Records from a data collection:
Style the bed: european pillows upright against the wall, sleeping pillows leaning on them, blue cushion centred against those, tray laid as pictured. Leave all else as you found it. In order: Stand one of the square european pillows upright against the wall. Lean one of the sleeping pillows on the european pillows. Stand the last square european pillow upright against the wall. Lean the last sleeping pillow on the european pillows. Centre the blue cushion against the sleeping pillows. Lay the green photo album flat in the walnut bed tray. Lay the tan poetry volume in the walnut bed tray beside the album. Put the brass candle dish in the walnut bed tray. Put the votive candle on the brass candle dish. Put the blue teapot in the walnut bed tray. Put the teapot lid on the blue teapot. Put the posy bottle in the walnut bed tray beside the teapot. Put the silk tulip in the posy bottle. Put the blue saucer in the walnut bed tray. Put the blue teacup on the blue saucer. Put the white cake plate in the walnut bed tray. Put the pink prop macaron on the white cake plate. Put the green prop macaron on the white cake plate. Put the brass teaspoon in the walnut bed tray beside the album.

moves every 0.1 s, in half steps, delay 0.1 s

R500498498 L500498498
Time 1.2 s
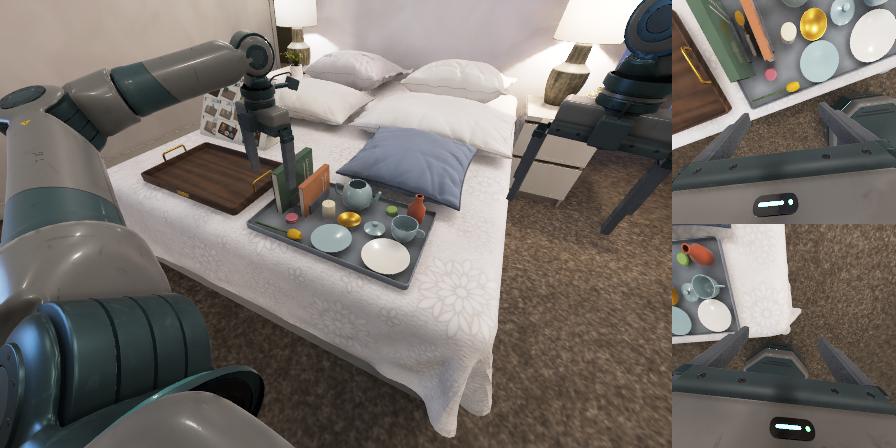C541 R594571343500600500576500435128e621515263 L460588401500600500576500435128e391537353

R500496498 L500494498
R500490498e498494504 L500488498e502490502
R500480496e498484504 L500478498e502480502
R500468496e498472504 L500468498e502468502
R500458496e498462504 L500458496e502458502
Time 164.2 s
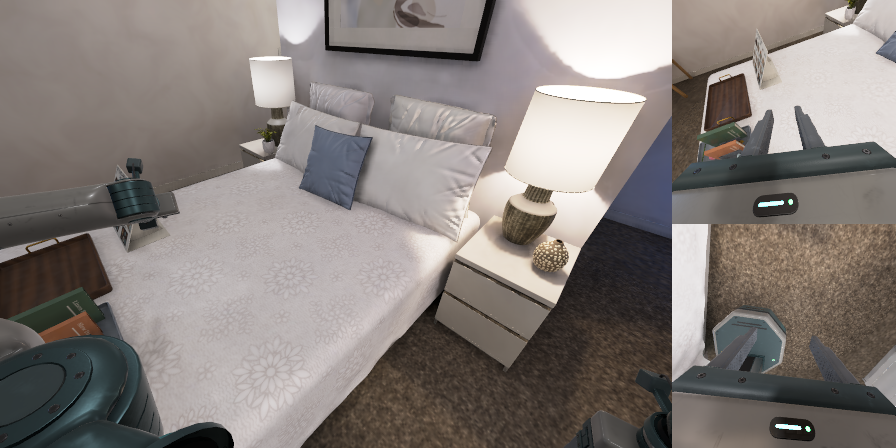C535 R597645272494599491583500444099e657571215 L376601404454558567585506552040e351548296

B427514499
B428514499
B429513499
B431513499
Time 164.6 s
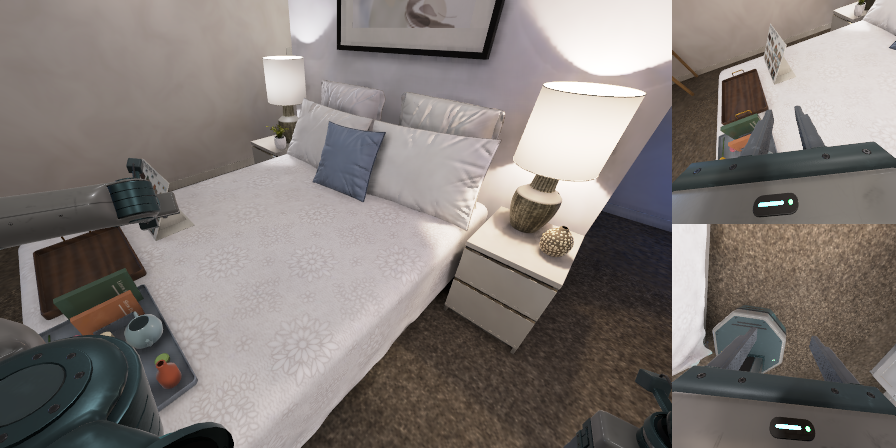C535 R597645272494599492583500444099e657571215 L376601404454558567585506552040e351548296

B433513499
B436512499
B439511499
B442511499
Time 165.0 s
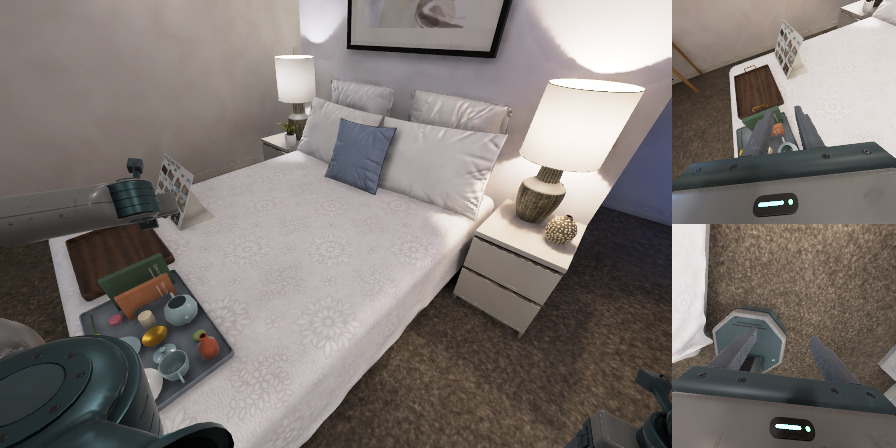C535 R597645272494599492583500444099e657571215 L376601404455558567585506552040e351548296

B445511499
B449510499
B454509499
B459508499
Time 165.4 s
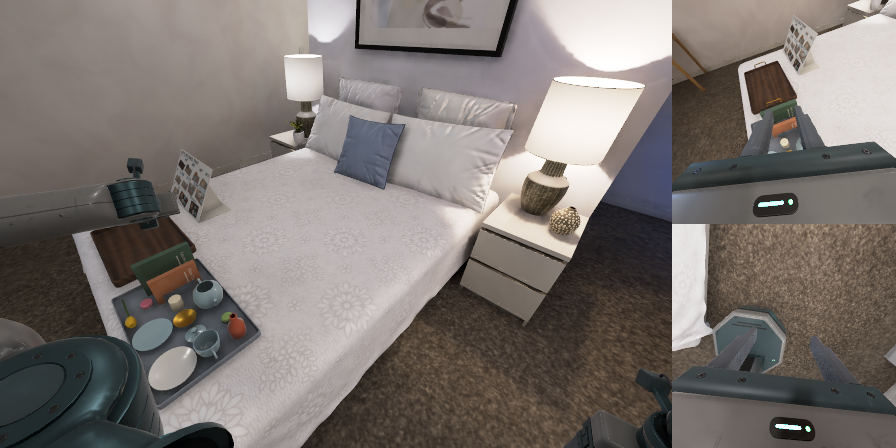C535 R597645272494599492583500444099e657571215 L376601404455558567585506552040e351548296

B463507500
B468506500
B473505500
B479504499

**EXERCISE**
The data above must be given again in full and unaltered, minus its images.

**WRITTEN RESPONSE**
Style the bed: european pillows upright against the wall, sleeping pillows leaning on them, blue cushion centred against those, tray laid as pictured. Leave all else as you found it. In order: Stand one of the square european pillows upright against the wall. Lean one of the sleeping pillows on the european pillows. Stand the last square european pillow upright against the wall. Lean the last sleeping pillow on the european pillows. Centre the blue cushion against the sleeping pillows. Lay the green photo album flat in the walnut bed tray. Lay the tan poetry volume in the walnut bed tray beside the album. Put the brass candle dish in the walnut bed tray. Put the votive candle on the brass candle dish. Put the blue teapot in the walnut bed tray. Put the teapot lid on the blue teapot. Put the posy bottle in the walnut bed tray beside the teapot. Put the silk tulip in the posy bottle. Put the blue saucer in the walnut bed tray. Put the blue teacup on the blue saucer. Put the white cake plate in the walnut bed tray. Put the pink prop macaron on the white cake plate. Put the green prop macaron on the white cake plate. Put the brass teaspoon in the walnut bed tray beside the album.

moves every 0.1 s, in half steps, delay 0.1 s

R500498498 L500498498
Time 1.2 s
C541 R594571343500600500576500435128e621515263 L460588401500600500576500435128e391537353

R500496498 L500494498
R500490498e498494504 L500488498e502490502
R500480496e498484504 L500478498e502480502
R500468496e498472504 L500468498e502468502
R500458496e498462504 L500458496e502458502
Time 164.2 s
C535 R597645272494599491583500444099e657571215 L376601404454558567585506552040e351548296

B427514499
B428514499
B429513499
B431513499
Time 164.6 s
C535 R597645272494599492583500444099e657571215 L376601404454558567585506552040e351548296

B433513499
B436512499
B439511499
B442511499
Time 165.0 s
C535 R597645272494599492583500444099e657571215 L376601404455558567585506552040e351548296

B445511499
B449510499
B454509499
B459508499
Time 165.4 s
C535 R597645272494599492583500444099e657571215 L376601404455558567585506552040e351548296

B463507500
B468506500
B473505500
B479504499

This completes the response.